Photo by Devon Stephens, istock
My husband came home recently after his annual medical exam with news that his vitamin D level was low. I wasn't surprised. Our physician, Dr. Matthew Marchal of Altius Family & Sports Medicine on Gaskins Road, has been talking about vitamin D for several years. Based on patient physicals in the last two years, he estimates that nine out of 10 of Richmonders have low levels of the vitamin, which is essential to maintain strong bones by helping the body absorb the mineral calcium.
Many physicians share his concern. We've become an indoor society that gets much of our vitamin D from fortified foods. (Very few foods naturally contain vitamin D, making it difficult to get enough from diet alone. Fatty fish such as salmon and tuna are among the best sources.) Sunscreen protects us from skin cancer while reducing our skin's ability to manufacture vitamin D from the sun's ultraviolet light. Fewer hours of daylight and less time spent outdoors in winter contribute to the problem.
People with too little vitamin D may develop soft, thin and brittle bones, which in children is called rickets and in adults, osteomalacia. Along with calcium, vitamin D protects against osteoporosis. The current daily recommended intake by the Institute of Medicine's Food and Nutrition Board for vitamin D is 200 international units (IU) daily through age 50; 400 for adults aged 50 to 70; and 600 for those older than 70. The recommendations were set to prevent rickets, but are generally recognized by physicians, as well as researchers, to be so low as to leave many people deficient in wintertime, says Dr. Robert W. Downs Jr., acting chairman of the division of endocrinology and metabolism at Virginia Commonwealth University.
A report released in November by the Institute of Medicine (IOM) should help ease physicians' concerns about vitamin D, Downs says. The report, based on nearly 1,000 studies, concluded that most Americans do get enough vitamin D and suggested a modest increase in recommended daily intake. For most people, 600 IU daily suffices, although people 71 and older may require as much as 800 IU per day. "There are certainly people in the scientific community who will not think the IOM has gone far enough," he says. "Others will applaud the strict standard of evidence applied."
Recent research suggests that vitamin D plays a protective role against colorectal cancer, but not prostate cancer, and is inconclusive regarding its effects on breast cancer. There are hints that vitamin D deficiency is linked to high blood pressure and cardiovascular disease, osteoarthritis and immune-system abnormalities.

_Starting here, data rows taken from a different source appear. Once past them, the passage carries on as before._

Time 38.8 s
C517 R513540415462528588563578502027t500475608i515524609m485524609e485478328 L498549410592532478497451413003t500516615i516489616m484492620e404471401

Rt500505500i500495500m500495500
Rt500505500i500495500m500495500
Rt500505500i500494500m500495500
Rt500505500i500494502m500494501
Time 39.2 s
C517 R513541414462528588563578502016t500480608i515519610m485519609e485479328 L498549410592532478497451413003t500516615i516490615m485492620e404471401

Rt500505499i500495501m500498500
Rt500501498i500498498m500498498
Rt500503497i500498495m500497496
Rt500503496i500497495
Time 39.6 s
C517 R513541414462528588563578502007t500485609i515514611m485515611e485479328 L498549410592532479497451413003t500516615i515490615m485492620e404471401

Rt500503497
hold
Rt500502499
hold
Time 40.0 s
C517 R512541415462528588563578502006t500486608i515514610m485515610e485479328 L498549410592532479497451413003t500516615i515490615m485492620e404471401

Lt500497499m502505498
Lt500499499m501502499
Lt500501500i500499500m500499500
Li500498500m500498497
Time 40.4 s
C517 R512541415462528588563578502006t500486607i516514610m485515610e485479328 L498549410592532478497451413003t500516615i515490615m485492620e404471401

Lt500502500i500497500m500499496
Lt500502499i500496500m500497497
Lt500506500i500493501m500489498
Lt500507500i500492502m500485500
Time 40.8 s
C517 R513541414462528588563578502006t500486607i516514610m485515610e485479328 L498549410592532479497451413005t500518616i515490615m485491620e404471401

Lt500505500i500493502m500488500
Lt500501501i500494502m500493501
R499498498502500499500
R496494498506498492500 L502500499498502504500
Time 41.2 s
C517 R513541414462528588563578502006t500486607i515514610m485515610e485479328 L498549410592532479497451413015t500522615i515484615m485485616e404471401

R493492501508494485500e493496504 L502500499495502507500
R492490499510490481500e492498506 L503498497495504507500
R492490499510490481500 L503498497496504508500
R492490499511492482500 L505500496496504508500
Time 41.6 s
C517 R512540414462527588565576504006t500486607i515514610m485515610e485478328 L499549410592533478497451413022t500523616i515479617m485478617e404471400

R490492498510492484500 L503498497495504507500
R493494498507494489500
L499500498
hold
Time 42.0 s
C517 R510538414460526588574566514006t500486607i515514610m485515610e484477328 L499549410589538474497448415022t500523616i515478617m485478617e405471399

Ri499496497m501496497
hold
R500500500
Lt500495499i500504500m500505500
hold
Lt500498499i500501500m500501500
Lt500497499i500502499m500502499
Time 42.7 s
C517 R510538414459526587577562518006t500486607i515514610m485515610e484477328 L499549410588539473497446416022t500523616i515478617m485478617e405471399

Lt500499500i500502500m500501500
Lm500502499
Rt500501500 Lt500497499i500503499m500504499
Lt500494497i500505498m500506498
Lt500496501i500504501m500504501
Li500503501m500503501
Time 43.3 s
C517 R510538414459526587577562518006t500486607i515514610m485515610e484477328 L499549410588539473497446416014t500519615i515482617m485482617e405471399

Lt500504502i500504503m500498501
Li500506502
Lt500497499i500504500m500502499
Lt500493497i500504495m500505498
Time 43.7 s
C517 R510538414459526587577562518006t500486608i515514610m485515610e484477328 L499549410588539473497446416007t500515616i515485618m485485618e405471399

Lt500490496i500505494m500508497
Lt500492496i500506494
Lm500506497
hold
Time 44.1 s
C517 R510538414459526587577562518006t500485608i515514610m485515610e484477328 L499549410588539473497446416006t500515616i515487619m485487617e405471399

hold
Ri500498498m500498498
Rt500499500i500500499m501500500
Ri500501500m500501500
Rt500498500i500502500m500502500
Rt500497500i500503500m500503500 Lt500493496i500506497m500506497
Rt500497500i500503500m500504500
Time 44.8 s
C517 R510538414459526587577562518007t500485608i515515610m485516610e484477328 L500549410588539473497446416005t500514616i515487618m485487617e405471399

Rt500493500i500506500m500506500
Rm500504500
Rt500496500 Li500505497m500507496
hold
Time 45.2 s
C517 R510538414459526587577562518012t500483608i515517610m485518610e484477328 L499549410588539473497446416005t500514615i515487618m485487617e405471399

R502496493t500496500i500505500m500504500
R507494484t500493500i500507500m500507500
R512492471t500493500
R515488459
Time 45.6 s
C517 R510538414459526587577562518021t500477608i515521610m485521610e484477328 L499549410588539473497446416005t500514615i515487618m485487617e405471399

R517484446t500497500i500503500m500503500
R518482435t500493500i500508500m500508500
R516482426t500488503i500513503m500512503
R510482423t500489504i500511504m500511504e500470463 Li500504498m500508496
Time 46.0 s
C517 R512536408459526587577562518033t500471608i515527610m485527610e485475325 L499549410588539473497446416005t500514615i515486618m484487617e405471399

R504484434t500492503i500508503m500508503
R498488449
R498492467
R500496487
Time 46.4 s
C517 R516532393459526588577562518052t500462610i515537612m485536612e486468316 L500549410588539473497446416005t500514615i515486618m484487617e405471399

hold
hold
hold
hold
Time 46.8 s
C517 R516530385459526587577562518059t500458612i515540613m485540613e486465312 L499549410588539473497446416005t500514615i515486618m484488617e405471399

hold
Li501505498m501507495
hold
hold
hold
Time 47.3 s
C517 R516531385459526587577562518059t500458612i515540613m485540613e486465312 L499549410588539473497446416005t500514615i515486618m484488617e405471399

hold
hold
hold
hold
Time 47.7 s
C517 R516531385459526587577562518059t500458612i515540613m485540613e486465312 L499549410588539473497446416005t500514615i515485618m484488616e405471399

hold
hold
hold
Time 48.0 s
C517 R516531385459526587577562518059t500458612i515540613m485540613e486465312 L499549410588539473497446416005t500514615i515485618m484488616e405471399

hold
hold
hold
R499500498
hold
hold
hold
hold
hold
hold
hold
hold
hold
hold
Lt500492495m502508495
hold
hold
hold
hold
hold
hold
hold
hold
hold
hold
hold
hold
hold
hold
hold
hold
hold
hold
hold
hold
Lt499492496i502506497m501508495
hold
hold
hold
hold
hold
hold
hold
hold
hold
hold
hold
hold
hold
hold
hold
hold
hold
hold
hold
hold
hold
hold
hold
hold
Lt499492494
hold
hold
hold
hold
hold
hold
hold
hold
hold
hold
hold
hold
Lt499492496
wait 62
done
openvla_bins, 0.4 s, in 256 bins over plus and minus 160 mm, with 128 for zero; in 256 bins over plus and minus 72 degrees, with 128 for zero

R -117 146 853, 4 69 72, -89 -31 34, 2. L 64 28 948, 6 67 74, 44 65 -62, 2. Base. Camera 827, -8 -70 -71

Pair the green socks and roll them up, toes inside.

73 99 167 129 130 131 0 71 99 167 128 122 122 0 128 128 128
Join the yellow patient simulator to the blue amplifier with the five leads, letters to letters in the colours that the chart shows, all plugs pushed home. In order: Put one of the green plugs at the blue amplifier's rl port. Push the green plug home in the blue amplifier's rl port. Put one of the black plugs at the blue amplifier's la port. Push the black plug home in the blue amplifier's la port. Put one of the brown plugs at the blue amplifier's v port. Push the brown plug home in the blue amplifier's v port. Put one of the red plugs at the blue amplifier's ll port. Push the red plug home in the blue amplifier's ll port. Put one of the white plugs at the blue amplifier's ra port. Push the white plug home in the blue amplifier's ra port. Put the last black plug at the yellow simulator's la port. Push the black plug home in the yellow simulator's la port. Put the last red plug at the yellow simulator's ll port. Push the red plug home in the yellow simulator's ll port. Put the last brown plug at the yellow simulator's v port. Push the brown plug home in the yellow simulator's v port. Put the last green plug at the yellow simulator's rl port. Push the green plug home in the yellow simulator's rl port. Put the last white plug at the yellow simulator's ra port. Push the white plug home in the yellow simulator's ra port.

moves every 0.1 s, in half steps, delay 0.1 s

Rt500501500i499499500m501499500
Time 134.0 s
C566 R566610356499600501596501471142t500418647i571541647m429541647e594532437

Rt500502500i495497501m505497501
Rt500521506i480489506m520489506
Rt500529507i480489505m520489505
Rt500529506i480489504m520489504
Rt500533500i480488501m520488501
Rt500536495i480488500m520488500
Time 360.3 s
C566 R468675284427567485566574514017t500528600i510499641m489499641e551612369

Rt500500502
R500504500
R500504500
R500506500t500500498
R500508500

However, in June, several studies in the American Journal of Epidemiology looked at whether high levels of vitamin D decrease the risk of certain cancers and found what the journal called "compelling evidence" against vitamin D and its protective effects. In an editorial, the journal noted the apparent difference between taking several pills of vitamins and getting those vitamins in your diet. And, the editorial warned, "we now know that taking vitamins in supernutritional doses can cause serious harm."
So where does that leave my husband? He's following Marchal's suggestion of taking more, but not super-high, supplements. And Marchal says he will urge his patients to pursue a balanced and moderate approach to diet and lifestyle, saying that it "will prove to be the path to healthy living almost every time."